Now here is where the assumption starts, Ampere and Lovelace both have 16ROPs
per GPC for all the cards except their data center cards who have
24 ROPs per GPC.
Unless they changed it themselves in the Ampere/Lovelace implementation for Drake, this is the same ROP for these clock frequencies:
@ 307.2 MHz: (16*307.2)/1000= 4.915GPixel/s
@ 384 MHz: (16*384)/1000= 6.144GPixel/s
@ 460 MHz: (16*460)/1000= 7.36GPixel/s
@ 768 MHz: (16*768)/1000= 12.29GPixel/s
and if we entertain higher clock speeds, then it is this:
@ 921 MHz: 14.736GPixel/s
@ 1267 MHz: 20.272GPixel/s
(Note: More does not necessarily mean better, there is such a thing as a "waste" if it is not necessary to have so much)
For the TMU it's not really as simple, Maxwell in the switch has 16TMUs for the one GPC, but in Ampere it seems like across the whole stack it ranges from 32 at the lower end per GPC and 48 TMUs per GPC at the higher end.

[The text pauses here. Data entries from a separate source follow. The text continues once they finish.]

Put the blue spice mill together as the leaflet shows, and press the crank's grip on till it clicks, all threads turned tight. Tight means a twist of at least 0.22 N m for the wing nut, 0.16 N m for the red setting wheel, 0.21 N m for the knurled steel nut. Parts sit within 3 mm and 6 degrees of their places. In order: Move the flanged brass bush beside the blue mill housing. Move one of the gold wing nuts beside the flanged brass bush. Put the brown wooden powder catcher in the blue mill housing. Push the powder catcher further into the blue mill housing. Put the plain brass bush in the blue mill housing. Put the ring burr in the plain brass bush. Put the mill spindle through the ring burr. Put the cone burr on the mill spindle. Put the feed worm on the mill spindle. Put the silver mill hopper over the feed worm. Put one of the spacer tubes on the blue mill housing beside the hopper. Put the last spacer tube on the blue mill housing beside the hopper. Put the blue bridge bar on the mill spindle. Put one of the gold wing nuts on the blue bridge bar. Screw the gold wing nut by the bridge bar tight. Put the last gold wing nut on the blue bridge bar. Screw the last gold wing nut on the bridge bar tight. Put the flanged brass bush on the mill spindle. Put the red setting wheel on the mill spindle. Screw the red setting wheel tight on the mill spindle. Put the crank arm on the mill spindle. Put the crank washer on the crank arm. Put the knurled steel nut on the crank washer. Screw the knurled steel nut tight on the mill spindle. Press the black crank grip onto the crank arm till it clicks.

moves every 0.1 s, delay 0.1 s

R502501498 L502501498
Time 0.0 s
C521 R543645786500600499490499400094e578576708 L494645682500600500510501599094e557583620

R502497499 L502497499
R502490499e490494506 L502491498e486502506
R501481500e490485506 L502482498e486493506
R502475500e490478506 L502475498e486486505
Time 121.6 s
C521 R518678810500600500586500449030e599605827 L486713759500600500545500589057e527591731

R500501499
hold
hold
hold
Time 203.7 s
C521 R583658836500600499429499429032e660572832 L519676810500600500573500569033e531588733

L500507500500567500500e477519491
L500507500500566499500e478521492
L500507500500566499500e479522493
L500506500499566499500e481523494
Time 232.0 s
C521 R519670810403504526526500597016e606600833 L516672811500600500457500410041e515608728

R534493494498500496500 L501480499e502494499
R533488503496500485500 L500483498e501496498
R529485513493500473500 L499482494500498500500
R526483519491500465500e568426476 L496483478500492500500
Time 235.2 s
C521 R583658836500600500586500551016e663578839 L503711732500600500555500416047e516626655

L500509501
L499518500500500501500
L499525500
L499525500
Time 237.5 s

So, considering that this is more likely akin to the lower stack of ampere I will assume it has 32TMUs, unless it was changed for reasons unbeknownst to us.
So it would look like this for the TMU:
@ 307.2 MHz: (32*307.2)/1000= 9.83GTexel/s
@ 384 MHz: (32*384)/1000= 12.29GTexel/s
@ 460 MHz: (32*460)/1000= 14.72GTexel/s
@ 768 MHz: (32*768)/1000= 24.576GTexel/s
for the ones curious on higher clocks:
@ 921 MHz: 29.472GTexel/s
@ 1267 MHz: 40.544GTexel/s
What can I conclude about this? Well, the pixel filtrate will likely stay the same, but the texel rate will double going from the Switch to the Drake model in both portable and docked mode. A healthy level of growth there if I do say so myself
Here's just a brief comparison to the other consoles:
XBox ONE: 48TMUs/16ROPs @ 853MHz gives us 13.65GPixel/s and 40.94GTexel/s
XBox ONE S: 48TMUs/16ROPs @ 914MHz gives us 14.62GPixel/s and 43.87GTexel/s
XBox ONE X: 160TMUs/32ROPs @ 1172MHz gives us 37.50GPixel/s and 187.5GTexel/s
XBox Series S: 80TMUs/32ROPs @ 1565MHz gives us 50.08GPixel/s and 125.2GTexel/s
XBox Series X: 208TMUs/64ROPs @ 1825MHz gives us 116.8GPixel/s and 379.6GTexel/s
PlayStation 4: 72TMUs/32ROPs @ 800MHz gives us 25.60GPixel/s and 57.60GTexel/s
PlayStation 4 Pro: 144TMUs/32ROPs @ 911MHz gives us 29.15GPixel/s and 131.2 GTexel/s
PlayStation 5: 144TMUs/64ROPs @ 2233MHz gives us 142.9GPixel/s and 321.6GTexel/s
These:
XB1, PS4, XB1S, PS4 PRO, XB1X, can be compared with each other as they all use the same core architecture of GCN
These: XBSS, XBSX and PS5 can be compared with each other as they use RDNA2 (or its derivative)
Drake is a tricky comparison honestly, next to the AMD scenarios as Nvidia doesn't need as many to perform equally or better than their AMD equivalent.
Discuss.
The overall wattage for the system matters more. Perhaps for the OLED screen, it ended up having the same power draw as V2 because of the larger screen. There's a difference in max settings in battery life though.
the fan is more active on the OLED I presume since it is smaller and needs to work harder, but only in instances that are required.